| 要旨トップ | 受賞講演 一覧 | 日本生態学会第73回全国大会 (2026年3月、京都) 講演要旨
ESJ73 Abstract


第14回 日本生態学会奨励賞(鈴木賞)/The 14th Suzuki Award

記載的研究と生態学的コンセプトの関係における「鶏が先か卵が先か」問題
Chicken or egg?: The relationship between natural history observation and ecological concepts

富田 幹次(高知大学)
Kanzi M. Tomita(Kochi University)

生態学は仮説検証と自然現象の観察を両輪として発展してきた学問である。研究する際にどちらを起点にすべきかは古くから議論されているが、正解はない。近年はフィールドデータの高精度化やデータ解析手法の充実によって、自然史研究も再び脚光を浴びている。自然史研究には、このような網羅的なアプローチの他に、ある生物の行動や相互作用のユニークな側面を明らかにする記載的なアプローチもある。では、記載的研究から得られた知見を生態学の中で新しい視点に繋げることができるのだろうか?
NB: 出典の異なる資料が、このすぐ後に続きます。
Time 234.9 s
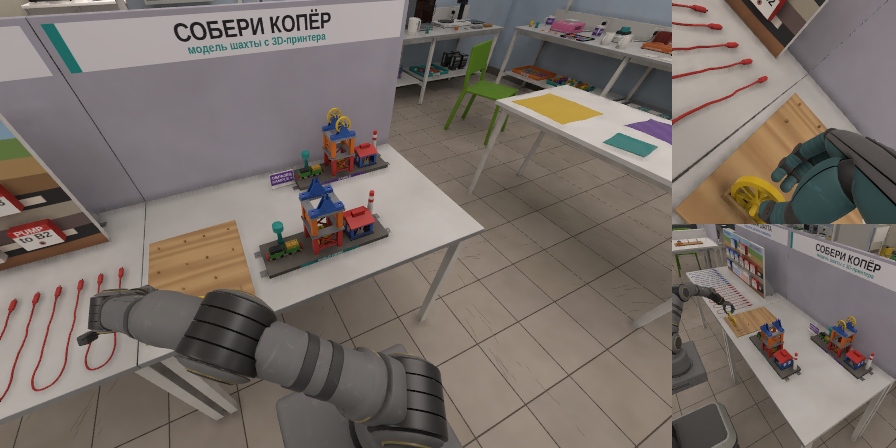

私は、北海道知床半島を調査地として、地面を掘り返してセミ幼虫を捕食(以下:セミ掘り)するヒグマの生態に興味をもち、学生時代よりフィールド研究を展開してきた。研究開始数年間は、珍しい自然現象に満足し、生態学的なコンセプトとしての位置付けを考えてこなかった。こうした状態で論文を書き始めたが、当然すぐに行き詰まったため、博士課程ごろからセミ掘りにどのような生態学的意義があるのかを考えることに多くに時間を費やすようになった。最終的に、セミ掘り行動を2つの異なる生態学的なコンセプトと結びつけることができ、内一つはオピニオン論文として発表できた。

これまでの研究を通して、記載的研究とコンセプトの関係は「鶏と卵」であり、コンセプト・理論を対象種に当てはめた記載的研究のみならず、記載からコンセプトが作れると考えている。この受賞講演では、セミ掘りとの出会いから、この珍現象を生態学的なコンセプトに発展させようと足掻いてきた過程を紹介する。